The Government’s Incubator for AI (i.AI) has developed a tool to help pharmacists assess which patients could be at risk from multiple prescriptions of medication.
Dr Laura Gilbert, director of i.AI, said this has come in response to worries that many people are being harmed, even dying, due to complications in having a large number of prescriptions.
She outlined the project as an example of i.AI’s work in providing AI solutions for public services while speaking at UKAuthority’s AI and Data4Good conference last week.
Gilbert said that academics have estimated that each year up to 20,000 people die in the UK because of problems with their prescriptions. As they get older they are given different types of medication which can interfere with each other and have side effects that are harmful to health.
In addition, the NHS spends about £750 million on prescriptions that are doing direct harm and another £250 million on some that are not useful.
Triage, review, detection
This has prompted i.AI to develop an AI tool named MedGuard. It provides a triage process to identify and prioritise high risk patients, uses CoPilot to review guidance from the British National Formulary, and detects errors in the use of medications.
It has been granted provisional medical device status by the Medicines and Healthcare Products Regulatory Agency and i.AI is hoping to use it in clinical trials soon.
Gilbert said it has been developed for use by pharmacists as they have more time than GPs to assess the combination of prescriptions.
“It works with the pharmacist, who has an overview of the patient’s medical history such as all the drugs they are on,” Gilbert said. “Also, in some ways they are less busy than GPs.
“The pharmacist can go through patient data, figure out using AI which patients need help and adjust the medication; and the AI will come back and give advice on how to adjust the profile and look out for which symptoms to look out for in the patient..
She pointed out that the NHS has the Structured Medication Review under which patients can go through their medication with a pharmacist, but the limited number of pharmacists means that only about 100,000 of the one million people who qualify for these are able to go through the process each year.
“So this is a really good use case of where AI can find all the people who need it,” she said.
Principles for assurance
She also described i.Ai’s assurance framework for the development of products, saying it is based on five key principles: that products are safe, secure and robust; they are appropriately transparent and explainable; they do not introduce additional bias; they are improvable and open to challenge; and the organisation’s governance processes keep it accountable.
“We have a set of assurance standards and open sourcing is an important part of that,” she said.

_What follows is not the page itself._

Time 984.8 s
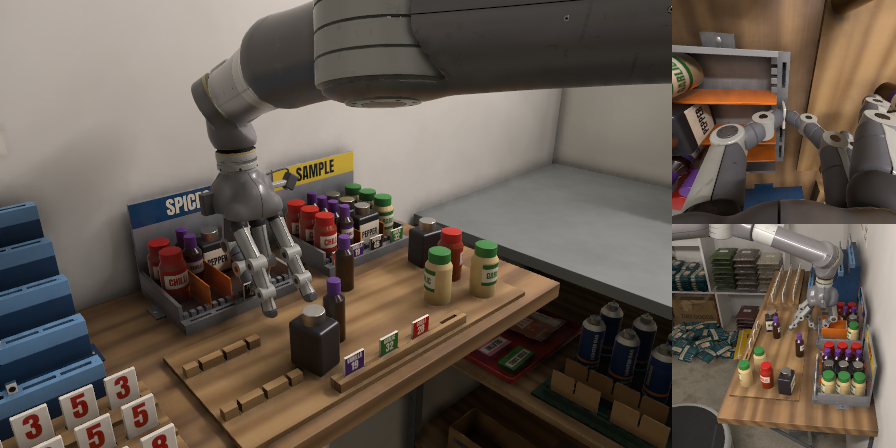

“We call it ‘radical transparency’ – we’ll tell anybody what we are doing pretty much all the time – is very important in that it allows academic and industry experts to pretty much mark our homework, and if they are so inclined they can check improvements and fixes as well.
“We’re also very interested in making sure the public knows what we are doing…. By being really transparent about what we are building we hope the public will believe us when we say we are not trying to disadvantage them or take decisions without humans.”